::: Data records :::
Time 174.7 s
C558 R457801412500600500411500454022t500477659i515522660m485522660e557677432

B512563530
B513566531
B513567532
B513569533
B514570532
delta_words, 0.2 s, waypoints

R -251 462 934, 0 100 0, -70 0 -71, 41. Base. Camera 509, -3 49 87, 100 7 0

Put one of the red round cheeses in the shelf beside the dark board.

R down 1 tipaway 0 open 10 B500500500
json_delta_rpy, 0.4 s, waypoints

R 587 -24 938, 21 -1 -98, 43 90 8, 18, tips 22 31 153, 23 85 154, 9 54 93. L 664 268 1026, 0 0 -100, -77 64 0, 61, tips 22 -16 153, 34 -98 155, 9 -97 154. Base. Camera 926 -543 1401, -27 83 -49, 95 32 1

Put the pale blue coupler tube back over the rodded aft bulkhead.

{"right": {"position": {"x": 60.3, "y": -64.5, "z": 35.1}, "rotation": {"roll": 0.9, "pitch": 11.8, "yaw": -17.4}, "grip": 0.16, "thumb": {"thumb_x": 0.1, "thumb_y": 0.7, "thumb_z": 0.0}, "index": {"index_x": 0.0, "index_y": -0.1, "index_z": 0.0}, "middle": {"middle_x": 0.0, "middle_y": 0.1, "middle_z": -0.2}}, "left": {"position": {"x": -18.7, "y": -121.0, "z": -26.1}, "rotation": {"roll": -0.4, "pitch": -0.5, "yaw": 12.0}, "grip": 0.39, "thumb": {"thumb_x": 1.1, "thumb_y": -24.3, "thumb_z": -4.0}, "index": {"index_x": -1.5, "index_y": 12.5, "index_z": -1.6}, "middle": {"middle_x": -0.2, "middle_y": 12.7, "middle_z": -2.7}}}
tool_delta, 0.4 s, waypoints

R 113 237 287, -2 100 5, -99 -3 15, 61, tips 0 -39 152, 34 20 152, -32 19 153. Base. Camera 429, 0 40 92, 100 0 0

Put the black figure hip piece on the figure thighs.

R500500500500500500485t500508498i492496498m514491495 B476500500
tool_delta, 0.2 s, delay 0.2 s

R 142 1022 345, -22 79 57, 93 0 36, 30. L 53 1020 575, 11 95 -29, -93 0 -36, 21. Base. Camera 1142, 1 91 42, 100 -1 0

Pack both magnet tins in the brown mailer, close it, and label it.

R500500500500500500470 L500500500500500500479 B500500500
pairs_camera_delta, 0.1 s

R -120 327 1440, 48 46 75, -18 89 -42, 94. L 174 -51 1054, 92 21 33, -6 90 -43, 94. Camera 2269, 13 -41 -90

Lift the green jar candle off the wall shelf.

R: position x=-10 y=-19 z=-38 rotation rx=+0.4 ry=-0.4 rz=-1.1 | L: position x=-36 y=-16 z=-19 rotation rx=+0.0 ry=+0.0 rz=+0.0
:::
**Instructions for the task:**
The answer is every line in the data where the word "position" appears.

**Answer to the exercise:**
{"right": {"position": {"x": 60.3, "y": -64.5, "z": 35.1}, "rotation": {"roll": 0.9, "pitch": 11.8, "yaw": -17.4}, "grip": 0.16, "thumb": {"thumb_x": 0.1, "thumb_y": 0.7, "thumb_z": 0.0}, "index": {"index_x": 0.0, "index_y": -0.1, "index_z": 0.0}, "middle": {"middle_x": 0.0, "middle_y": 0.1, "middle_z": -0.2}}, "left": {"position": {"x": -18.7, "y": -121.0, "z": -26.1}, "rotation": {"roll": -0.4, "pitch": -0.5, "yaw": 12.0}, "grip": 0.39, "thumb": {"thumb_x": 1.1, "thumb_y": -24.3, "thumb_z": -4.0}, "index": {"index_x": -1.5, "index_y": 12.5, "index_z": -1.6}, "middle": {"middle_x": -0.2, "middle_y": 12.7, "middle_z": -2.7}}}
R: position x=-10 y=-19 z=-38 rotation rx=+0.4 ry=-0.4 rz=-1.1 | L: position x=-36 y=-16 z=-19 rotation rx=+0.0 ry=+0.0 rz=+0.0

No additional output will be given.